La playa puede considerarse una aproximación
al final de la juventud, y no está ambientada en la playa, en época de
vacaciones, por casualidad. El narrador ve cómo se termina el «verano» para su
grupo de amigos; y para él mismo, aunque siga solo. Doro y los demás adquieren
responsabilidades; Doro, de hecho, abandona su afición, la pintura, metáfora del fin
de las tentativas. Por su parte, el joven estudiante, Berti, actúa como
contrapunto, un espejo de lo que fueron ellos cuando se iniciaron en la vida
adulta. Abundan las resonancias melancólicas, el recuerdo del tiempo en que
Doro y él estaban más unidos, con un tipo de conexión emocional que parece
imposible entre dos hombres que han tomado rumbos separados. Los adultos en que
se han convertido tienden a callar, a reservarse los pensamientos, las dudas; han perdido
la despreocupación de antaño, el arte juvenil de hacer ruido. Cada uno guarda
dentro de sí un abismo impenetrable. Se aprecia cierta atmósfera de derrota,
también, por las expectativas que (por supuesto) no se han cumplido. No hay
catarsis; solo resignación.
–Duerme, sí –respondió Doro, despreocupado y contento–. Hay que ver cuántas cosas duermen bajo nuestras corazas. Haría falta tener el valor de despertarse y encontrarnos a nosotros mismos. O, al menos, hablar de estas cosas. Se habla demasiado poco en este mundo.
–Suéltalo ya –le dije–. ¿Qué has descubierto?

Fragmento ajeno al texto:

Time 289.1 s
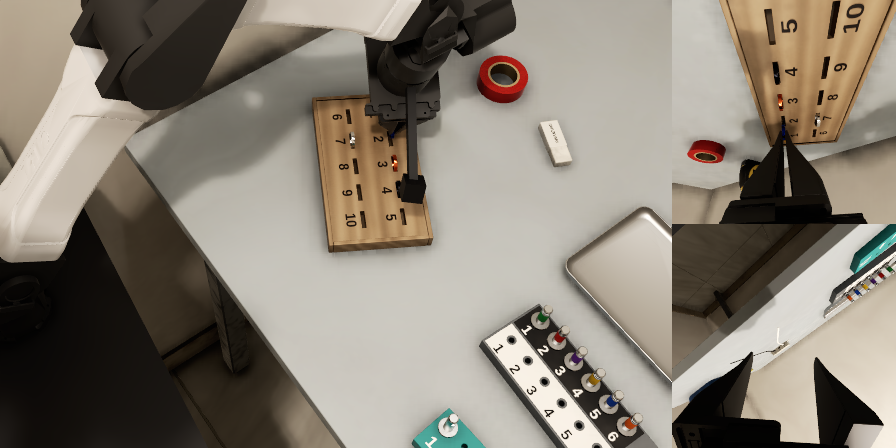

–No he descubierto nada. Pero acuérdate de cuánto hablábamos siendo chicos. Se hablaba así porque sí. Sabíamos perfectamente que eran solo palabras, pero nos lo pasábamos muy bien.
Cesare Pavese |
«Nada
es más inhabitable que un lugar en el que hemos sido felices» (p. 106),
escribió Pavese aquí. Esta frase tan hermosa condensa el espíritu de la obra:
la añoranza, el tempus fugit, la
imposibilidad de permanecer en un mismo sitio. Luisgé Martín dice que Pavese le
parece un autor que despierta afecto, además de admiración, y quizá sea por estas
reflexiones, estos personajes que se replantean las cosas, que echan la vista
atrás y se dan cuenta de lo que han perdido; personajes que ríen, bromean, aunque su mirada esté ya un poco apagada; personajes en
los que el lector se reconoce, en suma. El autor sabe cómo contar una
historia, cómo insuflar vida a los protagonistas, con un estilo y una sutileza
extraordinarios. Que no engañe la aparente sencillez de su prosa: cada palabra
está elegida a conciencia, detrás de esa voz próxima al habla coloquial hay una
búsqueda de precisión encomiable. Siempre es un lujo y un placer
volver a Pavese, si bien el reencuentro, como a sus personajes, deje un poso
agridulce.
Citas
en cursiva de las páginas 73, 25, 104 y 52.
Este lo tengo pendiente, he leído reseñas muy entusiastas y creo que me gustará. Desde que descubrí a Elena Ferrante me llama mucho más la atención la literatura italiana, creo que se está haciendo un esfuerzo magnífico por recuperar grandes voces ya consolidadas y promocionar otras nuevas muy potentes.
ResponderEliminarEntonces te ha pasado como a mí, que gracias a Elena Ferrante me he vuelto una entusiasta de la literatura italiana. Cesare Pavese y Natalia Ginzburg me parecen imprescindibles y son una opción excelente para adentrarse en esta literatura. Entre los actuales, tengo debilidad por Erri De Luca.